Software architecture for automation means keeping things simple and walking that extra mile

Computers are good at performing plain tasks fast, people aren’t good at performing any tasks fast. A computer will do something faster than a human or not do it at all, which makes it an ideal candidate for carrying out automated tasks such as building and deploying software packages, running QA tests and preparing reports. We’ll all agree that these tasks are useful, even necessary and that the software development workflow greatly benefits from these tasks being carried out swiftly without human intervention.

Now, that brings me back to “computers perform tasks either fast or not at all”: if the task is complex and requires considerable intelligence, a computer might not be able to execute it. Ordering complex tasks is easy: you just describe to a team member what you’d like to have done and he’ll figure out the rest. Ordering simple, automated tasks is not easy: you have to invest considerable thought, discipline and upfront manual work into redefining a complex task as a sequence of simple, automatable tasks which the computer can carry out and not all tasks are worth it. In typical software projects the automation of aforementioned build- and QA tasks reduces costs to such a great extent that any non-automatable tasks introduced by a user story will stand out at any sprint planning [9] meeting.

I already praised testing as a great way of improving software, and luckily it is a task that can be completely automated, even including end-to-end testing with different browsers [10]. Generating reports of code metrics, building and deploying packages to multiple environments is also easily automatable and in the age of virtualization and cloud platforms, even different environments can be provisioned automatically.
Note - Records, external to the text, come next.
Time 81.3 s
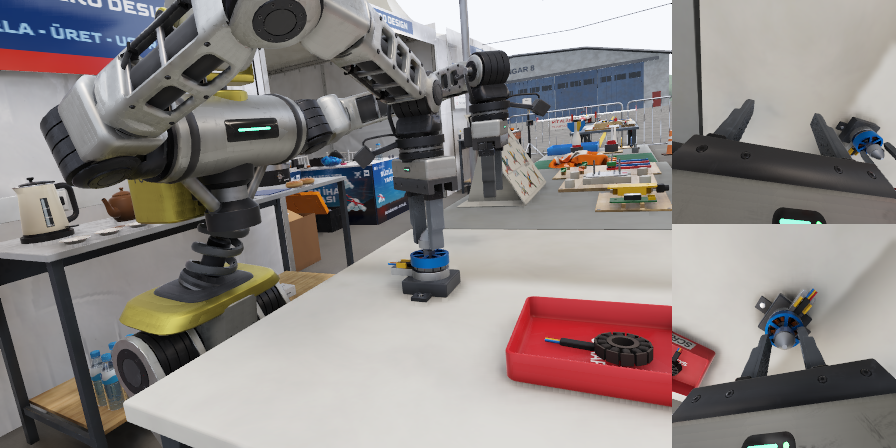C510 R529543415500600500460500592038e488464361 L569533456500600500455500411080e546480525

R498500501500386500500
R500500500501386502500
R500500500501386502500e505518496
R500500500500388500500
Risk is dealt with on many levels and the architect is the only role that moves on all these levels

How does the definition of an architect stick with all of this? That was probably the longest streak of “bear with me” I’ve asked readers of this blog to… bear with. A quick recap: we talked about the different types of risks that jeopardize a software project, about the tools that projects (generally speaking) have to deal with those risks and how a software architecture needs to be prepared (specifically speaking) to be able to use these tools and hence mitigate risk.

A common pattern should emerge by now: countering risk means dealing with it on many levels which is where people, processes, requirements, infrastructure, tools and software interface. Whoever deals with risks on the big scope needs to have the big picture while at the same time being able to go into details when countermeasures need to become concrete… and that is, by my definition, the architect.

Wrapping it up

We’ve talked about how a software project is threatened by risk on any of its execution levels: infrastructure, requirements, HR topics, regulations. We then went into general project management techniques that deal with these threats on all levels provided that the software design plays along, which is the responsibility of the software architect to assure.